Market drivers & risks
- Archegos-driven volatility. For the second time in 2021, a notable hedge fund suffered immense losses. Similar to the GameStop short-squeeze, markets were caught off guard and investors were uncertain whether the issue was systemic, creating broader market volatility.
- It appears the damage was limited, both in duration and scope, as news outlets began downplaying the risks. Given the nontransparent nature of the instruments used in Archegos’ trading strategy, it is understandable that markets reacted negatively. These types of transient events are likely to remain a force in equity markets, though hopefully with less frequency. But they do not alter our views on long-term asset allocation.
- Infrastructure implications. The White House formally unveiled its $2 trillion, eight-year infrastructure package last week with several market implications.
- With $612B to be spent on traditional infrastructure (roads, bridges, airports, utilities, etc.), investors “sold the news,” favoring technology and the ‘work-from-home’ trade over cyclicals. This was also a likely continuation of a recent pause on what has been a very robust reopening/cyclical rotation. Fears surrounding impending legislative uncertainty, higher taxes and, to a degree, rising COVID cases may have also crept into market sentiment.
- Pairing existing stimulus with a front-loaded spending package expected to add 0.5% to GDP in 2022 should ultimately strengthen the case for the reopening trade, especially within traditional cyclical sectors. We also think an increase in the corporate tax rate may wind up being more moderate than expected (e.g. 25% rather than 28%), easing that potential headwind.
- Future infrastructure spending will likely focus on issues such as education, health care, child tax benefits and family/medical leave, paid for by personal tax rate hikes on the country’s highest earners. We’ll know more when we see specifics, but we suspect the long-term effects will favor cyclicals and consumer-oriented industries.

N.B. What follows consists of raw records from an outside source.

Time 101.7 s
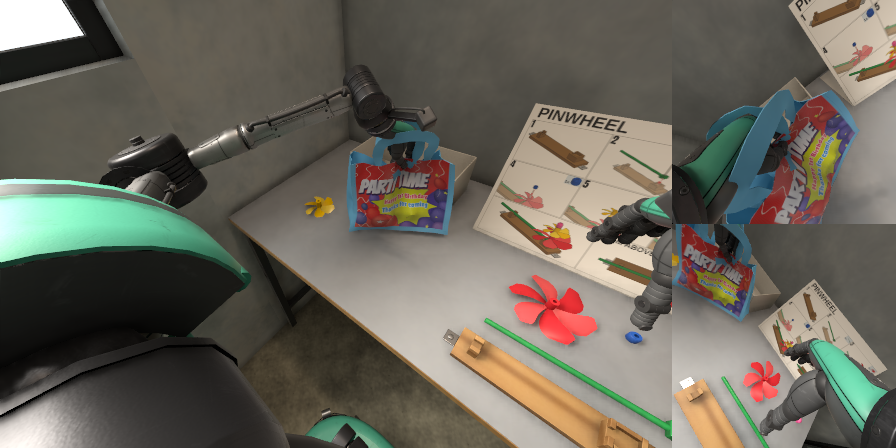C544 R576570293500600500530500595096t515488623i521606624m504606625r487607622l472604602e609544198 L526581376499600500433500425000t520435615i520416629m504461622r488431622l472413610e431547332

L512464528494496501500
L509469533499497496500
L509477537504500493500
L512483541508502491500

"We see solid long-term investments in value styles and in select cyclical areas of the market, as well as compelling near-term growth opportunities."
Risks to our outlook
With the clock started on the legislative battle for an infrastructure package, investors should expect news related to its progress to move markets.
Though recent Fed comments have seemingly settled investors’ nerves to a degree, investors remain wary about possible rate increases or asset purchase tapering. The central bank’s messaging will remain one of the most significant near-term risks.

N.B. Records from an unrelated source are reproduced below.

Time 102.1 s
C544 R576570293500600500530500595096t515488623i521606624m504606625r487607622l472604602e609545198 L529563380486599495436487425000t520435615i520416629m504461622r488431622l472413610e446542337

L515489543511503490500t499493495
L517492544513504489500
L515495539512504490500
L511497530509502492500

We will continue to be mindful of “shocks” to global supply chains, as they could spark heightened (if short-term) inflation risks.

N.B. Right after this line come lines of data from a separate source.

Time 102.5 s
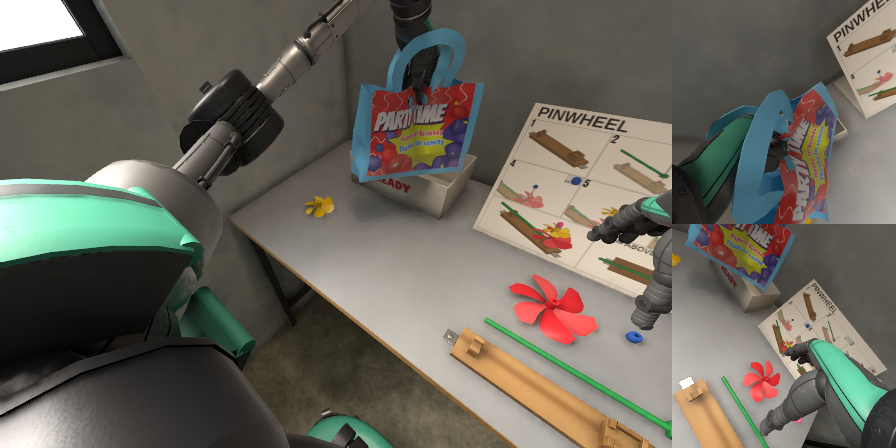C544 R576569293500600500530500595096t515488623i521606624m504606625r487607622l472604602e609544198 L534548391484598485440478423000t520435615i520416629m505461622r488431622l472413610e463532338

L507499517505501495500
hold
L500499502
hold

New COVID cases and varying vaccination rates across the globe could also create volatility for global equity markets. On a related note, incrementally better news out of the U.S., combined with incrementally worse news elsewhere, has led to a recent strengthening of the U.S. dollar. This is likely to create a headwind for emerging markets over the near term.
Best ideas
As mentioned during an appearance on CNBC on Friday, we are emphasizing near-term opportunities in consumer service sectors, especially in areas where unemployment remains elevated. We also favor near-term opportunities in financials and consumer areas, while also keeping an eye on industrials that could benefit from publicly funded infrastructure investments. We remain bullish on U.S. small caps, emerging markets and cyclicals for the longer term as the economy reopens, but think those areas could be subject to volatility over the coming months. We see tactical opportunities in some growth stocks that have experienced recent underperformance.
In focus: The return of value
From August 2006 until August 2020, growth stocks outpaced value stocks by more than 300%. Anemic global growth, momentum investing and low government bond yields drove an unending appetite for growth. This began to change last fall as the economic outlook improved, governments continued massive fiscal and monetary stimulus programs, COVID-19 vaccines were approved and the yield curve steepened.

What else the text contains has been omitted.